In a page, place 2 L2 page tables, each with 256 entries, each 4 byte, so the totals are 256*2*4=2kb, placed in the lower half of the page, and the upper part places the page table used by the corresponding Linux memory management system, and the MMU hardware does not use it. So it just fills a page size (4KB) so it doesn't waste space.
With the above foundation, the following detailed analysis of the above line780 function Alloc_init_pud, the function will eventually call to the ALLOC_INIT_PTE function:
The line598 Early_pte_alloc function determines whether the L2 page table that the corresponding PMD points to exists, assigns the L2 page table if it does not exist, and returns the virtual address of the page on which the L2 table is located if it exists.
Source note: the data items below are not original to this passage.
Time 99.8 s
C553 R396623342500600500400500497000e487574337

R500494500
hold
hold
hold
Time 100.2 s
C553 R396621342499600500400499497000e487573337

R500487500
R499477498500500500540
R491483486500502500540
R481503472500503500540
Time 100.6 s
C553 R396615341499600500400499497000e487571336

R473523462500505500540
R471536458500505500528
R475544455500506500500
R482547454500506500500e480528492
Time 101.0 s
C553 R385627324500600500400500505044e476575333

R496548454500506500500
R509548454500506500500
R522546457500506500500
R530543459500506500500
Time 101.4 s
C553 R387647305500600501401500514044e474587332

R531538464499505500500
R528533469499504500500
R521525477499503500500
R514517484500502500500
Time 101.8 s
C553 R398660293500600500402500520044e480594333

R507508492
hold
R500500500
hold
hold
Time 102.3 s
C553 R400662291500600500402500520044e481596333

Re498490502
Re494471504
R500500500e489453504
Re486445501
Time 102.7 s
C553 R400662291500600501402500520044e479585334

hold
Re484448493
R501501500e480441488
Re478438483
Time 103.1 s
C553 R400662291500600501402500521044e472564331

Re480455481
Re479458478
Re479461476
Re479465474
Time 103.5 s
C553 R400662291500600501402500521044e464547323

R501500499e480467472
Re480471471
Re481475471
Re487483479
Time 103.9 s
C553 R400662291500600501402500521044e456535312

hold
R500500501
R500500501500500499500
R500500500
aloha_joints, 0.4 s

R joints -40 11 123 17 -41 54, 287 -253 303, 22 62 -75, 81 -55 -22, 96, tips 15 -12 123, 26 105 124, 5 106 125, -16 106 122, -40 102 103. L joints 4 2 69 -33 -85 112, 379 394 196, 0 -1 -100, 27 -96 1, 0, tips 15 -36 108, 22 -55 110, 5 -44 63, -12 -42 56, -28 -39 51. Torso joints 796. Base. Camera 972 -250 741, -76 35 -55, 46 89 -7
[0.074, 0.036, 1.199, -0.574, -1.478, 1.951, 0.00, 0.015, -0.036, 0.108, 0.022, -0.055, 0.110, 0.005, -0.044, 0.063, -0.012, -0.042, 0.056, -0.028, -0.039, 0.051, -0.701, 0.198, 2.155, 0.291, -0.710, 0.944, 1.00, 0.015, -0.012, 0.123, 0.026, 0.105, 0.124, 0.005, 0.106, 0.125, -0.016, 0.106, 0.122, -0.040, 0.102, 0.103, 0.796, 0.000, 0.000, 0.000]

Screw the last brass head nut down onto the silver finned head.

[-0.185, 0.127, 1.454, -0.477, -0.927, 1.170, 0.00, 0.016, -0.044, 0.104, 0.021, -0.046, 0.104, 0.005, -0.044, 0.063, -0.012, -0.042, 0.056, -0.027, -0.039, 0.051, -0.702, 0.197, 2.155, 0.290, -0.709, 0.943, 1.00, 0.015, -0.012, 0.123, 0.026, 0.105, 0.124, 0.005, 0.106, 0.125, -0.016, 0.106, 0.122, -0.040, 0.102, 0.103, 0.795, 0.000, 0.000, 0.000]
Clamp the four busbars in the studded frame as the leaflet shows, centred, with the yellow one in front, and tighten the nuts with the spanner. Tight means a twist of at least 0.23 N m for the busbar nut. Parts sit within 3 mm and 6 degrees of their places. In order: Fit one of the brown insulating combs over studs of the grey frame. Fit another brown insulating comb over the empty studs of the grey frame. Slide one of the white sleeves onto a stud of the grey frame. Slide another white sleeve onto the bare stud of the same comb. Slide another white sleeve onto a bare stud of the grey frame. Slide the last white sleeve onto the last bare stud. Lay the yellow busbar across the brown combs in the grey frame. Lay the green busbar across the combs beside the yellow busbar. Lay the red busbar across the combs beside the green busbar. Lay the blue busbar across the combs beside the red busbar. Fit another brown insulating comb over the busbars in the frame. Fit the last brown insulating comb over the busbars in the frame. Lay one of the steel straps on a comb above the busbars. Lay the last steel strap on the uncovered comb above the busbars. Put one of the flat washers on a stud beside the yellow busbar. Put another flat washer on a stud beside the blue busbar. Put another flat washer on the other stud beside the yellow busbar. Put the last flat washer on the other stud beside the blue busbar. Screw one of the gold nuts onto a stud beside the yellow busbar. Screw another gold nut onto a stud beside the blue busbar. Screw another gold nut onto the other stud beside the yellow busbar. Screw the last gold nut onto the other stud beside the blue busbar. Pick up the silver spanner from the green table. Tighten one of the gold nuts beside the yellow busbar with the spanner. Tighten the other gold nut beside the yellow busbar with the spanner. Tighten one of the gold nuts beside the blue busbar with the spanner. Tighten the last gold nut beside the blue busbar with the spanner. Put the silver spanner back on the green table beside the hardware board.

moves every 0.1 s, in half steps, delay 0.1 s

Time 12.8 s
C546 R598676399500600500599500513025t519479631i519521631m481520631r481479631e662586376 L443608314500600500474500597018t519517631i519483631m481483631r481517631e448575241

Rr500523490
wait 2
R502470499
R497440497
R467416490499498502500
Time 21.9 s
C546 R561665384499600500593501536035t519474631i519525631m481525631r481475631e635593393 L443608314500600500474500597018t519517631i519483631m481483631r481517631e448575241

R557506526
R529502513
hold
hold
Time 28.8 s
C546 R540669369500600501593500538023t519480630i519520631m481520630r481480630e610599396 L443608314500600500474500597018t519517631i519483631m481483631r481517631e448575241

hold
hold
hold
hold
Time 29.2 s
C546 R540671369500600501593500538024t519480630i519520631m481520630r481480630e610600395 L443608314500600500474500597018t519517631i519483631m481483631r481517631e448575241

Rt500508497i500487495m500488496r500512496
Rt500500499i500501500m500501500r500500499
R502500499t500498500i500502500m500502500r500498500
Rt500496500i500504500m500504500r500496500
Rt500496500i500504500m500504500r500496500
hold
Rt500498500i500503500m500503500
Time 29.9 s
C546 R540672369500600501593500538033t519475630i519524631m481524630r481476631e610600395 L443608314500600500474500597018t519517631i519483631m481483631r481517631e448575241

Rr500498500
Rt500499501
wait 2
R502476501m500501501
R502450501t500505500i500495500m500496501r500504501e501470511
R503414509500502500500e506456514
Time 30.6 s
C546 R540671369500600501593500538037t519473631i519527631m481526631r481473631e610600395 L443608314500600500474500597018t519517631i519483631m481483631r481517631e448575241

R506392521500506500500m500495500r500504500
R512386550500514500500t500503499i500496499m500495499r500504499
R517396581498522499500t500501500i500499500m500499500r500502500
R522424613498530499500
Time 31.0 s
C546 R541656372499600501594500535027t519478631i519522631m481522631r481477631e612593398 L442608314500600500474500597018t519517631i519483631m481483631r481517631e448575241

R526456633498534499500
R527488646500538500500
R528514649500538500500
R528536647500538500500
line572 determines whether the L2 page table that the PMD points to exists, does not exist, assigns Pte_hwtable_off (512*4=2KB) +pte_hwtable_size by the Early_alloc function (512*4= 2KB) Totals A physical page of 4KB to store 2 Linuxpet page tables + 2 hwpte page tables.
line574 returns the virtual address of this physical page
Back to the line599 of the ALLOC_INIT_PTE function:
line183 Pte_index is used to determine the offset of the virtual address in the L2 page table. Virtual Address bit[12~21] Total 9 bit, just for addressing two L2 page tables (total 512 items)
Back to the Alloc_init_pte function, where line605 rows, is to set the page table entry (that is, Pte) to which addr is positioned in the L2 page table, and the main task is to populate the physical address of the corresponding physical page for the MMU hardware to implement the translation of the address.
The line604~line607 loop fills up two Hwpte page tables and completes the creation of a 2M physical memory mapping table.
LINE608 will eventually call the following functions: static inline void __pmd_populate (pmd_t *PMDP, phys_addr_t Pte, pmdval_t Prot)
before you perform this function, the 2 L2 page table has been established, and the function is to set the corresponding table entry for the L1 page table to point to the 2 L2 page table (hwpte0,hwpte1) that has just been established, as mentioned earlier, because Linux L1 page table entries are 8 byte sizes, so:
line133 points The first 4 bytes to the HWPTE0 page table.
line135 The last 4 bytes to the Hwpte1 page table, so the association of the L1---〉l2 page tables has been established.
line137 is refreshing the TLB buffer so that the system's CPU can see the changes in the map
This completes the mapping of the virtual address to the physical address specified by the struct MAP_DESC *MD structure, for hardware MMU to automatically translate virtual to physical addresses.
The above process, there are selected to omit some of the details, limited to space, and if you understand the process, very detailed to see the relevant code. For example, the Set_pte_ext function above will invoke the Assembly function to implement the setting of the PTE table entry.